I don't get any line highlighted or scrolled to when I use that link.
I think it's because train.py is hidden by default because it was a large diff.
@CookiePPP another error. Not sure the cause but on any validation (currently using LJSpeech):
Traceback (most recent call last): File "train.py", line 905, in
train(args, args.rank, args.group_name, hparams) File "train.py", line 773, in train valattloss, * = validate(hparams, args, file_losses, model, criterion, valset, best_val_loss_dict, iteration, collate_fn, logger, 0, 0.0, teacher_force=2)# infer File "train.py", line 432, in validate loss_dict_total = {k: v/(i+1) for k, v in loss_dict_total.items()} AttributeError: 'NoneType' object has no attribute 'items'
@DatGuy1 Can you check your validation file(s)? This error would only occur if your validation set was smaller than your batch size (which is fucking unlikely under normal conditions).
val_batch_size is at default of 32. There's 610 validation files and they're all checked. Full output here
Alright, 2 things. https://github.com/CookiePPP/cookietts/blob/a48899296b840b5f053f52e7573a9664a880c993/CookieTTS/_2_ttm/tacotron2_tm/hparams.py#L72-L84
Which data_source
'mode' are you using?
Did you add speaker ids to any of the datasets you're testing? This repo isn't tested with single speaker datasets though I wouldn't have expected any failures around the validation area due to wonky/missing IDs.

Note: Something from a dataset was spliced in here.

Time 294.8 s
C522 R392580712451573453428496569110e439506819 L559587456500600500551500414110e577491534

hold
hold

data_source is 0. I'm testing with a single speaker and LJSpeech just to make myself familiar with it before moving onto anything serious. It must've been one of the recent commits, possibly overflow related, since I could train it fine before.
From my testing: valset is fine with 610 files just before entering the for loop. Length of val_loader is 19. The only modification I made that I can think of is disabling all instances of distribution, i.e. num_workers = 0, distributed_run = False, etc.

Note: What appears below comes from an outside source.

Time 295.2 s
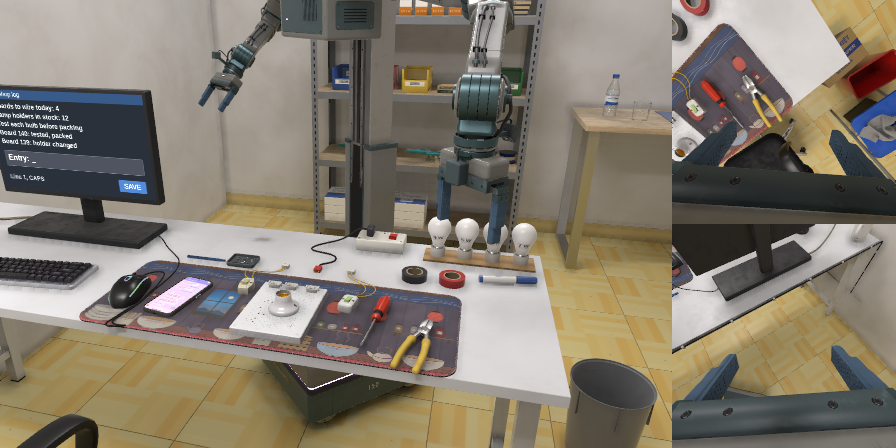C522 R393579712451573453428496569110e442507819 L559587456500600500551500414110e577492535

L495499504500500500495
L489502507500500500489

https://github.com/CookiePPP/cookietts/blob/experimental/CookieTTS/_2_ttm/tacotron2_tm/train.py#L396
I added this line a little ago. It will change the 2nd pass of validation to sample from each speaker equally, so the inference plots on tensorboard don't massively overweight speakers with more data. I think that's failing when using single-speaker datasets, though I don't see the exact line inside the function that's messing up. I'll add a hparam you can flip in a sec.
https://github.com/CookiePPP/cookietts/commit/726249e212b530ca64b7c7b59cd6f0bf59f8a2d2
inference_equally_sample_speakers=True,# Will change the 'inference' results to use the same number of files from each speaker.
# This makes sense if the speakers you want to clone aren't the same as the speakers with the most audio data.
Yep, that's the one. Works now.
If first training iteration has gradient overflow (and is skipped), due to this change an UnboundLocalError: local variable 'average_loss' referenced before assignment is thrown.